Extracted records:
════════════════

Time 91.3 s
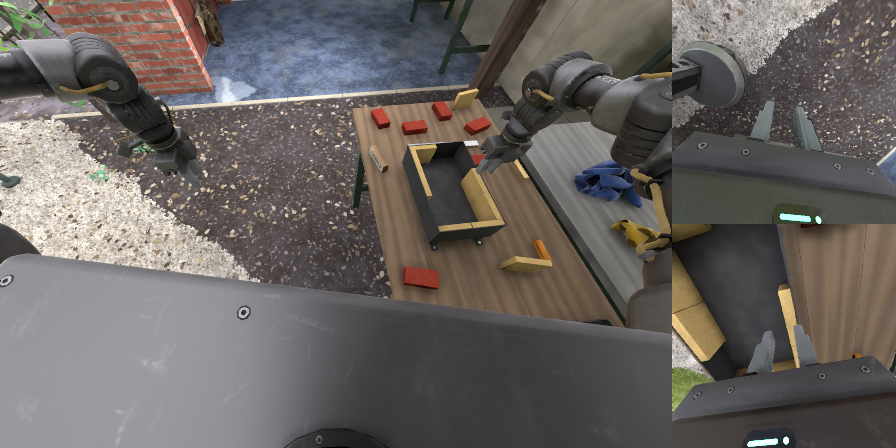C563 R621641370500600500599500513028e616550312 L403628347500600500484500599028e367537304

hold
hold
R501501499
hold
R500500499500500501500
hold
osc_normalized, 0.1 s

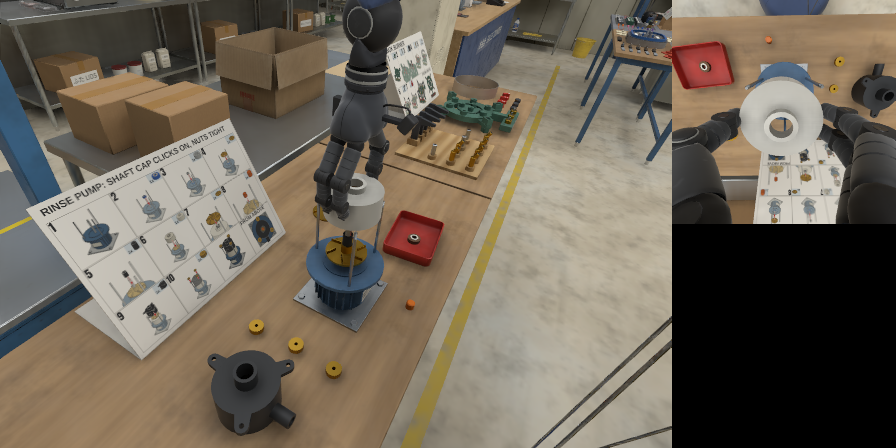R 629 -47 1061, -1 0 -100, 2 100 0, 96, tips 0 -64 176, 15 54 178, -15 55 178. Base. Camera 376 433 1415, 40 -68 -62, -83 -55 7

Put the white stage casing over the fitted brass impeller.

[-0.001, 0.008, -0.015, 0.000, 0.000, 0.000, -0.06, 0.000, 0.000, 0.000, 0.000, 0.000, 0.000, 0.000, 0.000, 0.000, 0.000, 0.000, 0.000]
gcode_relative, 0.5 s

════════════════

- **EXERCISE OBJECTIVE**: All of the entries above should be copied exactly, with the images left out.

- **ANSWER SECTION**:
Time 91.3 s
C563 R621641370500600500599500513028e616550312 L403628347500600500484500599028e367537304

hold
hold
R501501499
hold
R500500499500500501500
hold
osc_normalized, 0.1 s

R 629 -47 1061, -1 0 -100, 2 100 0, 96, tips 0 -64 176, 15 54 178, -15 55 178. Base. Camera 376 433 1415, 40 -68 -62, -83 -55 7

Put the white stage casing over the fitted brass impeller.

[-0.001, 0.008, -0.015, 0.000, 0.000, 0.000, -0.06, 0.000, 0.000, 0.000, 0.000, 0.000, 0.000, 0.000, 0.000, 0.000, 0.000, 0.000, 0.000]
gcode_relative, 0.5 s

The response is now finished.